Southern Cross Cable has revised upwards the expected capacity gains from a transmission upgrade to its submarine cable network, expecting it to boost the network to "at least" 6 terabits per second (Tbps).

Southern Cross eyes 6 Tbps capacity

The cable operator had previously thought a maximum 4.8 Tbps was possible under the upgrade to 40 Gbps transmission equipment.

The upgrade was due to take place next year.
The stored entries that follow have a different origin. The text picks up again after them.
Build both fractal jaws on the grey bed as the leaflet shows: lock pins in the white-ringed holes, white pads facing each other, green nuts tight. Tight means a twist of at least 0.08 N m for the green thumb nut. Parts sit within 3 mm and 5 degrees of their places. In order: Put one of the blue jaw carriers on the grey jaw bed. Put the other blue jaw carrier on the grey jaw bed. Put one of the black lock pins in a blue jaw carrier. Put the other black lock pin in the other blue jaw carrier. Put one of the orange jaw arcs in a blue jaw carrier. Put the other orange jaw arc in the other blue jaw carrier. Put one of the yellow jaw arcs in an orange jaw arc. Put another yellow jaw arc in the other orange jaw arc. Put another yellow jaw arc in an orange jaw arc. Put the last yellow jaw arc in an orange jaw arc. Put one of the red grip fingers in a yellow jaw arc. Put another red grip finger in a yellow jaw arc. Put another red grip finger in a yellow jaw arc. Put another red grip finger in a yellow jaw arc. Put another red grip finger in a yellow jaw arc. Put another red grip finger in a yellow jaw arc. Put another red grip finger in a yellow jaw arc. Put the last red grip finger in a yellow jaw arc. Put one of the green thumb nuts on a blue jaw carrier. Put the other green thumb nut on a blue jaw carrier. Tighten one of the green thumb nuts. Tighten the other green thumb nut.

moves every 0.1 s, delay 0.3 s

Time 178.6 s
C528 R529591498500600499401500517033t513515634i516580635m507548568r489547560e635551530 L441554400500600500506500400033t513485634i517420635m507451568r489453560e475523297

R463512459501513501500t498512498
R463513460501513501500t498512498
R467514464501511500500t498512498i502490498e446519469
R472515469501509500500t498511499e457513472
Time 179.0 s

A vendor selection process was underway.

Southern Cross director of sales and marketing Ross Pfeffer raised the prospect of achieving a total network potential in excess of 6 Tbps.

"When you have things like 40 Gbps [transmission] technology you anticipate it can do this or do that," he said.

"But until [you] actually build it and then test it on live networks [you] don't actually know.

"The most we know about 40 Gbps today on the basis of tests along the segment of our network [is that it] would give us at least 6 Tbps [total network capacity]. We just don't know how much more than that."

A transmission upgrade of this magnitude had not occurred since 2004, when the company moved from 2.5 Gbps to 10 Gbps transmission technology.

The new technology would operate at a rate of 40 Gbps per channel, multiplied by the six fibres used in Southern Cross' 28,500 kilometres of undersea cable linking Australia, New Zealand, the United States, Hawaii and Fiji.

The operator most recently gave the US$1.4 billion network a total protected capacity of up to 1.2 Tbps, up from a previous 240 Gbps.

It also last week trumpeted a successful trial of 100 Gbps transmission technology, which would enable the company to further upgrade the network capacity by 2015.

However, the cable is likely to face stiff competition from a growing number of potential new cable systems linking Australia with the US and South-East Asia.

Those included a newly formed Leighton subsidiary, ASC, which promised 16 Tbps capacity between Perth and Singapore by 2013, as well as New Zealand outfits Kordia and Pacific Fibre offering up to 5.5 Tbps between Sydney and Los Angeles.

Pfeffer said the competition would be unlikely to meet Southern Cross' capacity at time of launch.

"They're all mentioning potential capacities," he said. "Any new [cables] they build will be far less than that - it would be absolute stupidity to go and build an entire cable out to its potential because you would be wasting your money. When you need it you could have it for far less cost."

Telecommunications analysis firm TeleGeography recently estimated an unprecedented US$2.8 billion investment would be spent building 14 new submarine cables globally during 2011.

Trans-Pacific cable systems had increased in capacity by 7 Tbps since 2007 at the time of the report.